The evolution of neural network architectures for image processing has marked significant technological advancements, with milestones including AlexNet (Krizhevsky et al. 2012), ResNet (He et al. 2016), and the recent Swin Transformer (Liu et al. 2021). Each of these developments has enhanced the performance and broadened the applications of image processing technologies. In our method, we evaluated three distinct network architectures as potential backbones and compared their respective performance.

In 2012, AlexNet emerged as a pivotal advancement in deep learning for image processing. Utilizing a CNN architecture, it employed hierarchical convolution operations which substantially enhanced the accuracy of image classification. This breakthrough established AlexNet as a foundational model for deep learning applications. Introduced by Microsoft Research in 2015, the Residual Network (ResNet) provided an innovative solution to the issue of vanishing gradients in deep network training. ResNet's introduction of "skip connections" facilitated information retention and transmission across the network, addressing challenges associated with training deeper networks. This architecture not only increased the depth and performance of networks but also significantly mitigated the problem of overfitting. Due to its robust structure and superior performance, ResNet has found extensive applications in industrial settings, particularly in image recognition and object detection, and has become a benchmark in deep learning models. The Swin Transformer represents the latest innovation in image processing network structures. Integrating the self-attention mechanisms of the Transformer with the local processing benefits of convolutional networks, it hierarchically segments images into small patches and aggregates features across layers. This approach not only processes image features efficiently but also captures detailed local and global information. Demonstrating superior performance in various computer vision tasks, including image classification, object detection, and segmentation, the Swin Transformer offers higher accuracy and flexibility compared to traditional CNNs, positioning itself as the forthcoming standard in image processing networks.
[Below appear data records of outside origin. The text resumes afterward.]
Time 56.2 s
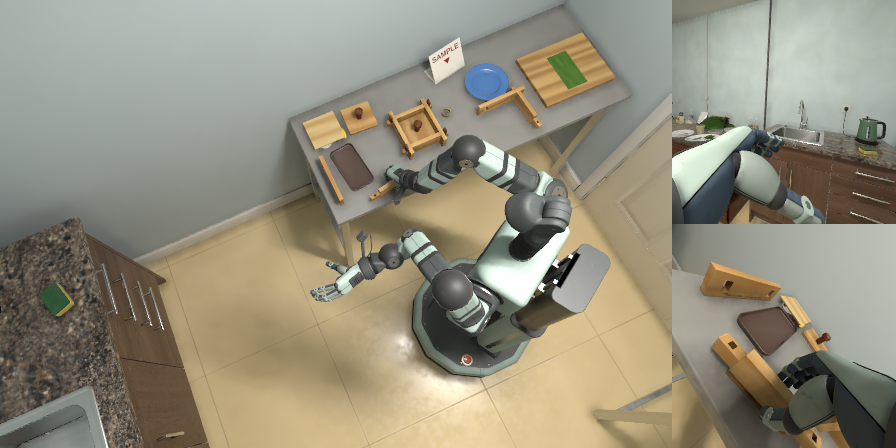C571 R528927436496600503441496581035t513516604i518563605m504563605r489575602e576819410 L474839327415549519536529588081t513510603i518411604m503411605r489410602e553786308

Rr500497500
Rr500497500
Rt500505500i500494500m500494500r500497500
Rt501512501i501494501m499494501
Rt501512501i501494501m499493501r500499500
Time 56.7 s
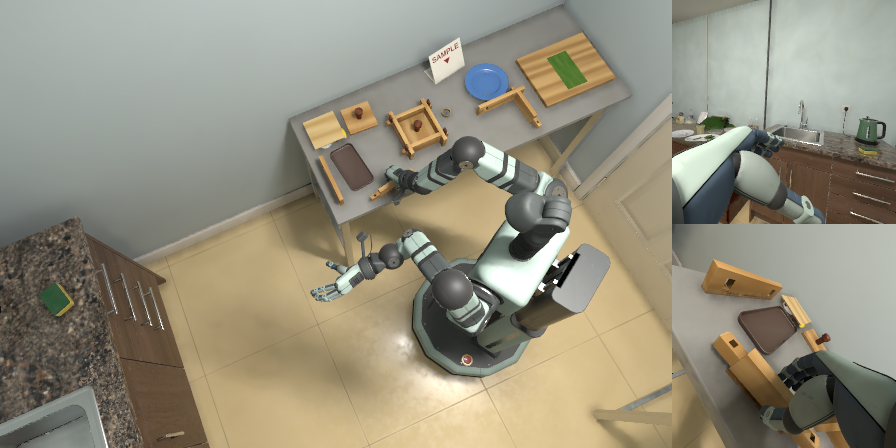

Pre-trained models in deep learning are those initially trained on large-scale datasets, thereby acquiring preliminary weights that enable them to learn rich feature representations. These learned features are often generalizable and can effectively be transferred to various image processing tasks. The incorporation of this prior knowledge mitigates the demands on data and resources, enhances training efficiency, and accelerates the convergence rate of the final model. Furthermore, the parameters of pre-trained models, including learning rates, weight initialization methods, and the number of network layers, have been extensively optimized through large-scale experiments. This extensive pre-validation helps in avoiding common issues such as training instability, vanishing or exploding gradients, which are often encountered when training models from scratch. As a result, the training process and model performance remain robust and reliable. However, while these classic models often come with pre-trained versions, a limitation arises from their reliance on public datasets, which typically require a fixed input image size, most commonly 224 × 224 pixels. This constraint necessitates the interpolation of smaller images, such as 50 × 50 pixels, to fit the model's input size, which is suboptimal for high-precision tasks that require finer details. To address this issue, we trained ResNet18 from scratch to process 50 × 50 images, and based on it, designed smaller convolution kernels specifically for 50 × 50 images to make the growth of the receptive field more gradual, allowing the network to learn detailed local features layer by layer.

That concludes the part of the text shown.